Model distillation with mixed-precision training

pepper8362 · October 8, 2023, 1:38am

Hi,

I am doing model distillation with mixed-precision training. But my code gives me some strange results: the results seem very different from training without distillation even if the distillation weight is set to zero. I wonder if I did something wrong in my use of mixed-precision training. The code is as follows

with torch.cuda.amp.autocast(enabled=True):
    outputs_student = model_student(inputs, targets)
    with torch.no_grad():
        outputs_teacher = model_teacher(inputs, targets)
    loss_distillation = distill_loss(outputs_student, outputs_teacher)
    loss_student = some_loss(outputs_student)    
    loss = loss_student + weight*loss_distillation 
optimizer.zero_grad()
scaler.scale(loss).backward()
scaler.step(self.optimizer)
scaler.update()

where scaler = torch.cuda.amp.GradScaler(enabled=True). As mentioned above, I tried to set weight to 0, but the result was still very different from training using loss_student only. Is there anything wrong in my use of mixed-precision training?

pepper8362 · October 8, 2023, 3:56am

Just a follow-up. I find the gradient of some layer weights is nan after scaler.scale(loss).backward(), although the weights look find after scaler.step(self.optimizer). This seems only happen for mixed precision training. Is this normal?

ptrblck · October 8, 2023, 3:01pm

Yes, since invalid gradients can be created by the scaler, which will trigger the optimizer to skip this parameter update as described in the docs.

pepper8362 · October 9, 2023, 7:31am

Thanks for your reply. Just another question relevant to this one.

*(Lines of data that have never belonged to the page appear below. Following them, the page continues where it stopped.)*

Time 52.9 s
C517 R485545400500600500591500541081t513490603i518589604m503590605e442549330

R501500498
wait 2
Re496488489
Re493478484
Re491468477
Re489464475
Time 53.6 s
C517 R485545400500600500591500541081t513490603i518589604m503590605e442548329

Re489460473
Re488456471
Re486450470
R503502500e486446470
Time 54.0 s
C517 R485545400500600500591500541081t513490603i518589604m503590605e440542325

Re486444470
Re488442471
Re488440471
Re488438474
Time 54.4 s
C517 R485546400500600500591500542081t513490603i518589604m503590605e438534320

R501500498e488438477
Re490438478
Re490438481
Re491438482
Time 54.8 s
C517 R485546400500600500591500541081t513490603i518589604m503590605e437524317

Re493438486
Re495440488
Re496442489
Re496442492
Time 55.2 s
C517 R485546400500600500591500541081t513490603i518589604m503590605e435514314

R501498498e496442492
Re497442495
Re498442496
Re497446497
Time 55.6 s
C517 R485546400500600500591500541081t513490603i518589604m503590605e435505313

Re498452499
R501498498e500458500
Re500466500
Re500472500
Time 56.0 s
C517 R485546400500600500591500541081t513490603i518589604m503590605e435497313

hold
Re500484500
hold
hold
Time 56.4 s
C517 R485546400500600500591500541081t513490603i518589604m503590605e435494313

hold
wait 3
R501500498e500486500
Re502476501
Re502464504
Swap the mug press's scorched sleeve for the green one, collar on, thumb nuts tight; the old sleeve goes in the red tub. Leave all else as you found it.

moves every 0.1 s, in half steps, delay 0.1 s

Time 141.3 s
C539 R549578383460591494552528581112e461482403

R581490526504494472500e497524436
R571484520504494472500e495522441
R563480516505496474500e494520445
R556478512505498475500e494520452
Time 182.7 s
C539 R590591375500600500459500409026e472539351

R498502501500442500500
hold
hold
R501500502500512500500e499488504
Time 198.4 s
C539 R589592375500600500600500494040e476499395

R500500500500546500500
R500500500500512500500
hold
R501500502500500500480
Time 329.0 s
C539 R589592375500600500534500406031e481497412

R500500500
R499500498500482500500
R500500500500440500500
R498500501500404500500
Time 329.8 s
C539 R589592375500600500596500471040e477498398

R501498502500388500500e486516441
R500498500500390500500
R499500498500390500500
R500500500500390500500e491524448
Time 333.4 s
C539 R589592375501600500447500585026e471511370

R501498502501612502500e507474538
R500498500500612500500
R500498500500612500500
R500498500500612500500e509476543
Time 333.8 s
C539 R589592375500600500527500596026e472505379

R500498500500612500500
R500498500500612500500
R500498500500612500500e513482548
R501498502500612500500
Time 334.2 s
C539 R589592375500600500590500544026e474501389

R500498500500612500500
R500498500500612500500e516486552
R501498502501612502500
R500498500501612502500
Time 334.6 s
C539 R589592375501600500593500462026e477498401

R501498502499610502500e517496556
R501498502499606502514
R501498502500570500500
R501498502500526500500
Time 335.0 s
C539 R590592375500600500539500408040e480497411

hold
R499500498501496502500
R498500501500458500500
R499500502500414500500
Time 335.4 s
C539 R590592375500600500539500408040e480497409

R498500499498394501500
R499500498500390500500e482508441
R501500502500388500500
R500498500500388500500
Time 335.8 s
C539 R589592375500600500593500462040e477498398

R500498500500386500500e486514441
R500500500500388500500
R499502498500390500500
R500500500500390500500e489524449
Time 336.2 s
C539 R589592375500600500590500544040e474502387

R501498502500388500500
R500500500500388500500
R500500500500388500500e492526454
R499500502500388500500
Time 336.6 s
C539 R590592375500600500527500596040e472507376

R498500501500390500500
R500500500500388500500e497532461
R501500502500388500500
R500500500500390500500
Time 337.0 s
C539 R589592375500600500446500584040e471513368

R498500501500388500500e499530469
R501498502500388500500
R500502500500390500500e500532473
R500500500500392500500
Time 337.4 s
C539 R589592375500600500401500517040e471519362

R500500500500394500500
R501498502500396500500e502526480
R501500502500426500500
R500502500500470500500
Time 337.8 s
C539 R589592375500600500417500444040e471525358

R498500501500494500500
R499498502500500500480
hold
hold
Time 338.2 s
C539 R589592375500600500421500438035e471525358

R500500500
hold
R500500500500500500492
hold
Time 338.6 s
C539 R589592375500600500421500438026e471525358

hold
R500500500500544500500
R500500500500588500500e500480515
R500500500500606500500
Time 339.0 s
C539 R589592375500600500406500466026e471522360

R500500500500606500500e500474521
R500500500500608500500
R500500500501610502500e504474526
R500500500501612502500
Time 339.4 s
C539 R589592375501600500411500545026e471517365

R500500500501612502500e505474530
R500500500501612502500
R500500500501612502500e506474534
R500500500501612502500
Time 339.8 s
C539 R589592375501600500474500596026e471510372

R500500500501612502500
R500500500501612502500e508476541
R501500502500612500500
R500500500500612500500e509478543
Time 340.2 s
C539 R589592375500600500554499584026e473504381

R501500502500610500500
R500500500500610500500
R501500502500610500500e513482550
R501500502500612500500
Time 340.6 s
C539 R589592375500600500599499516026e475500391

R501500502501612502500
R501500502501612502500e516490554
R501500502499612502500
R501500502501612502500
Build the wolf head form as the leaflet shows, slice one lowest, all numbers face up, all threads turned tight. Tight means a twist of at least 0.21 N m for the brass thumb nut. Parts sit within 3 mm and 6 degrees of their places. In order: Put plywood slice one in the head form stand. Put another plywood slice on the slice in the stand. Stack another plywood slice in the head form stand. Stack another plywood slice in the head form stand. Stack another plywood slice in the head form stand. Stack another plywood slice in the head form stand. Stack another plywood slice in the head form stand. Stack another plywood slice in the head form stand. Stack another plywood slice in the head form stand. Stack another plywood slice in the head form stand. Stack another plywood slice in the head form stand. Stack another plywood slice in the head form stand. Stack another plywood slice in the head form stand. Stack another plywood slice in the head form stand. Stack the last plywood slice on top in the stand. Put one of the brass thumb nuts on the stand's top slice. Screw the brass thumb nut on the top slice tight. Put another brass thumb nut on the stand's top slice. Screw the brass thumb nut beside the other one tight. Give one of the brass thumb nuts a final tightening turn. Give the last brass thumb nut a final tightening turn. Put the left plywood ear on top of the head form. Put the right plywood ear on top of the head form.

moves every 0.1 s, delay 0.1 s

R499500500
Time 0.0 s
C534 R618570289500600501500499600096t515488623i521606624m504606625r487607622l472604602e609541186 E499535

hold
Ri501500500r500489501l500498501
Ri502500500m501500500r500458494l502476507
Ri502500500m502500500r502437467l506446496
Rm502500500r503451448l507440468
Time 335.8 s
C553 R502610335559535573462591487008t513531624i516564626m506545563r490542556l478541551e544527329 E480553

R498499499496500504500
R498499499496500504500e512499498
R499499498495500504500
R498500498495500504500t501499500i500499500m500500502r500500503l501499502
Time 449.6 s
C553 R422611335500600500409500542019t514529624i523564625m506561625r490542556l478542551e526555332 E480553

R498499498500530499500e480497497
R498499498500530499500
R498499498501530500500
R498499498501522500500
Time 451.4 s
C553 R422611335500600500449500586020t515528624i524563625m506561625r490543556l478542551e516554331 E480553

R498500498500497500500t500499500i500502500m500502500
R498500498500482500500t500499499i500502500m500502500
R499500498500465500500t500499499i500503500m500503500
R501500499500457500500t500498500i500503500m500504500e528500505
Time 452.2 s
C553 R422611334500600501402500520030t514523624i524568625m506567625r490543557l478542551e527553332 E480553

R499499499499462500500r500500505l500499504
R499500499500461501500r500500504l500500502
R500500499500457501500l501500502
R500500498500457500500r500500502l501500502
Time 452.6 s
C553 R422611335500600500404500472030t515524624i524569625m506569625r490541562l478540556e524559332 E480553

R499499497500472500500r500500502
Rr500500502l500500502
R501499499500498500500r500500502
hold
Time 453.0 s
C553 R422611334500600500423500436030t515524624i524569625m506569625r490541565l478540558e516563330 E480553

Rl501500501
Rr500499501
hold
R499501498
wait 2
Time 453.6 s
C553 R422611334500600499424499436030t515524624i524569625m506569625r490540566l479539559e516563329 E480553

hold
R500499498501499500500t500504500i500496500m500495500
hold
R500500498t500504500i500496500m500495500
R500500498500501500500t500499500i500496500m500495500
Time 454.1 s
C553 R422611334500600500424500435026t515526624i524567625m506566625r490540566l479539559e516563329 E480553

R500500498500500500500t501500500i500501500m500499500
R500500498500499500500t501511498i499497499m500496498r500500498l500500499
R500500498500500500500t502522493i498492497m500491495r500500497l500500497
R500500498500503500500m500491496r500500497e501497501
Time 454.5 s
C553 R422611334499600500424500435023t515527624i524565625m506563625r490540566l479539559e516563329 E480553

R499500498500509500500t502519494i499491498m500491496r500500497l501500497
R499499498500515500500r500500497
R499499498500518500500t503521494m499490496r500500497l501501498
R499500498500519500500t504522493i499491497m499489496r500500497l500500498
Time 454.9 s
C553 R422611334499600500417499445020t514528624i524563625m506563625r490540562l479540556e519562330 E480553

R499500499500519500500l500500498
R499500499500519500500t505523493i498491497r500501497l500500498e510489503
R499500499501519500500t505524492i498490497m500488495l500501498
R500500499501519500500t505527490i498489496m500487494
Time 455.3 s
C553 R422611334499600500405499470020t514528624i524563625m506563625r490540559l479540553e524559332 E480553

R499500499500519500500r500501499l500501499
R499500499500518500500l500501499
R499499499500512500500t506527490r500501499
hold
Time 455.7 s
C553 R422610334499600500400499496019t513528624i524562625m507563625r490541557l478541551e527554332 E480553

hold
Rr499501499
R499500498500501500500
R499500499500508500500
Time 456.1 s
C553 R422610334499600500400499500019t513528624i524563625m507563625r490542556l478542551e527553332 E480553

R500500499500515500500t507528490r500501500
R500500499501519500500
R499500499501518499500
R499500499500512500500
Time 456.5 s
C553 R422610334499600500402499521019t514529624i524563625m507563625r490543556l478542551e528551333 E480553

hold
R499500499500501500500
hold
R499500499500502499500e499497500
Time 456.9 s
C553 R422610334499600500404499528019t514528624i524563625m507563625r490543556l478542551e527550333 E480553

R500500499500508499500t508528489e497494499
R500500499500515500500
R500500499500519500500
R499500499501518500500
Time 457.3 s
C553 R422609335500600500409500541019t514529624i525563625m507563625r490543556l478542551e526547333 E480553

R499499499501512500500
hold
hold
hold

In the code below:

outputs_student = model_student(inputs, targets)
with torch.no_grad():
    outputs_teacher = model_teacher(inputs, targets)
loss_distillation = distill_loss(outputs_student, outputs_teacher)

model_student is actually wrapped by torch.nn.parallel.DistributedDataParallel for multi-GPU training. Given that the teacher model is in eval mode and does not require gradient during training, is it ok to not wrap model_teacher with DDP?

ptrblck · October 9, 2023, 1:03pm

Yes, I believe this should be fine since you are computing a static target with it used to compute the loss. DDP won’t need to synchronize any data.